Effective supervision acknowledges the diversity of graduate student aspirations and normalizes multiple definitions of success within and beyond the academy. 

In practice:

As a graduate student approaches a key program milestone, a supervisor schedules time to discuss both degree progress and longer-term goals. Together, they review timelines, identify upcoming opportunities for presentations or publications, and talk about possible career pathways inside and outside academia. The supervisor normalizes multiple definitions of success and connects the student to relevant networks, colleagues, and resources. Supervision is framed as preparation for a range of professional futures. 

Optional Reflection: How do you support students’ academic progress while also attending to diverse career aspirations?

Graduate supervision is not static; it evolves over time and across contexts. Reflective practice allows supervisors to examine their assumptions, learn from experience, and adapt to changing student needs, disciplinary norms, and institutional conditions. 

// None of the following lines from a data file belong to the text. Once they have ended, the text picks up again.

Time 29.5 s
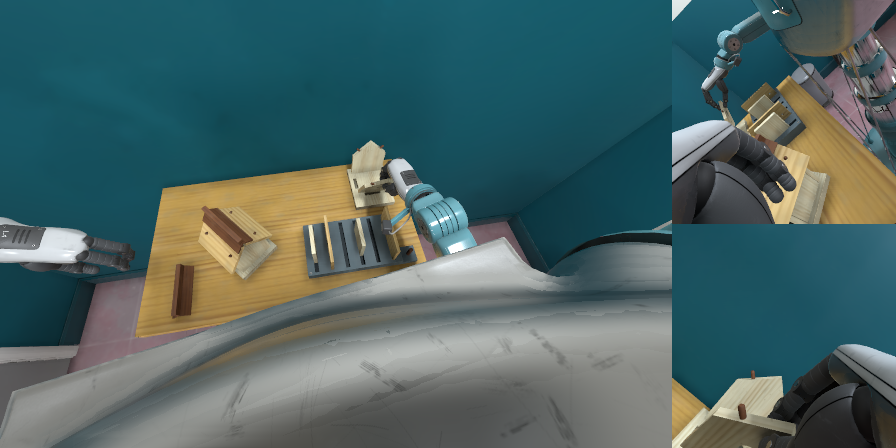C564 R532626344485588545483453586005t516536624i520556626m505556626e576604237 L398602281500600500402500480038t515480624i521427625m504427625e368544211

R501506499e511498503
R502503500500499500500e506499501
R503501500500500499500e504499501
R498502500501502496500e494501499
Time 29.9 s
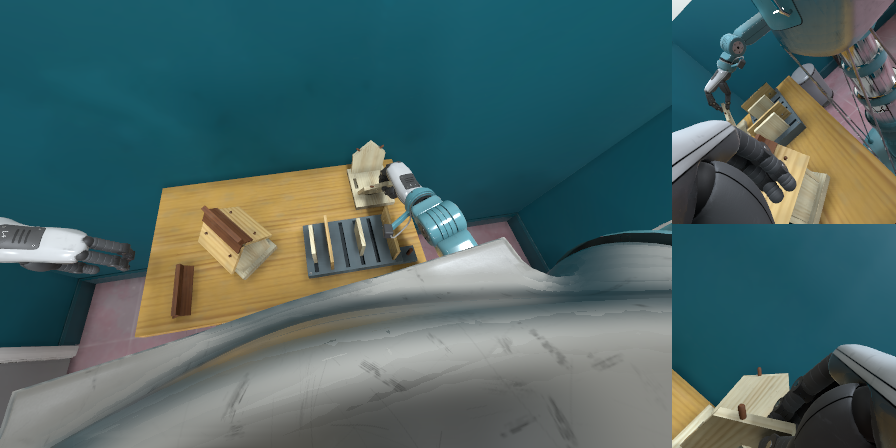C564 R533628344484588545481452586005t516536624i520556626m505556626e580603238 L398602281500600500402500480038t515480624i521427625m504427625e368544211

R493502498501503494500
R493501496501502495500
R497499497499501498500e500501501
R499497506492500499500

Reflection may involve seeking feedback from students, talking with colleagues, engaging in professional learning communities, revisiting supervisory goals, or articulating supervisory philosophies and principles. Just as graduate students benefit from mentorship, supervisors also benefit from institutional supports, collegial dialogue, and recognition of supervision as a form of pedagogical labour and professional practice. 

In practice:

After completing a graduate supervision cycle, a supervisor takes time to reflect on what supported student learning and where challenges emerged. They review notes from supervision meetings, consider informal feedback from the student, and reflect on moments of uncertainty or tension. These reflections prompt discussions with colleagues and small adjustments to how the supervisor structures meetings, communicates expectations, and provides feedback in future supervisory relationships. Supervision is approached as an evolving pedagogical practice shaped by ongoing learning and experience. 

Optional Reflection: How do you create space to reflect on your supervisory practice, and how do those reflections inform future decisions?

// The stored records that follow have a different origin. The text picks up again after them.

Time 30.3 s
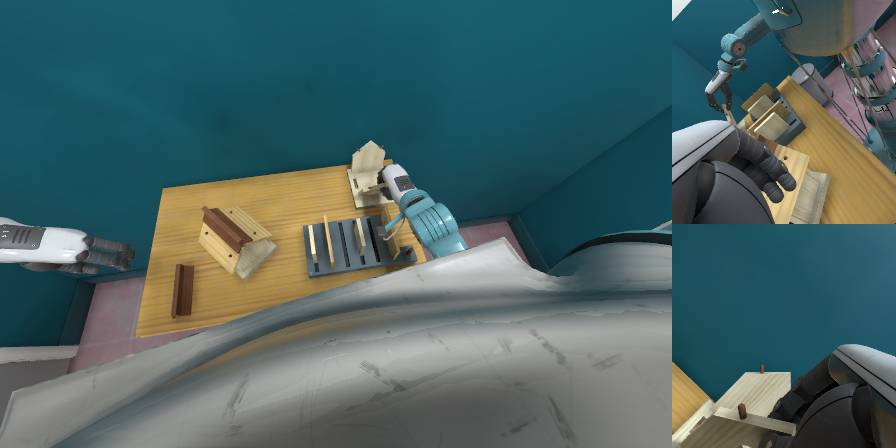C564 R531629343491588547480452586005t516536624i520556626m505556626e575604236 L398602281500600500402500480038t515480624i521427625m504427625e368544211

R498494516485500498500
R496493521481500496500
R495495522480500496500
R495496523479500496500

Activity 3: Identifying Core Pedagogical Principles, Practices, and Goals

Building on earlier reflections, our next activity is designed to help you identify and expand 2-4 core pedagogical principles, practices, and goals that personally defines your approach to graduate supervision. These may be principles and practices that are well-established, while others are more future-focused as an area of growth.  

Please proceed to Activity 3 which will take approximately 5-10 minutes to complete. 

Information Box Group

Activity 3: Identifying Core Pedagogical Principles, Practices, Goals  Downloadable Worksheet

After reviewing the pedagogical principles and related dimensions outlined above, take time to reflect on the values and commitments that most strongly shape your approach to graduate supervision in the downloadable worksheet.

Step 1: Select Principles and Practices  

Begin by identifying 2-4 pedagogical principles that resonate most strongly with your current supervisory practice. These may come from the list provided in this module or from values that emerge from your own experiences and context. 

For each principle you identify, consider: 

  • Why is this principle especially important to you as a graduate supervisor?
  • How does this principle show up in your day-to-day supervisory practices?
  • Can you describe a concrete example, habit, or strategy that illustrates this principle in action?

Reflection prompt:
In my approach to graduate supervision, I prioritize principles such as…

Step 2: Identifying Areas for Growth and Intentional Development 

Graduate supervision is an evolving pedagogical practice. This section invites you to name one area you are actively developing or would like to strengthen. 

Take a moment to consider: 

  • Which pedagogical principle or dimension of supervision would you like to integrate more intentionally into your practice?
  • What draws you to this area at this point in your supervisory journey?
  • What small, realistic changes or practices might support your growth in this area?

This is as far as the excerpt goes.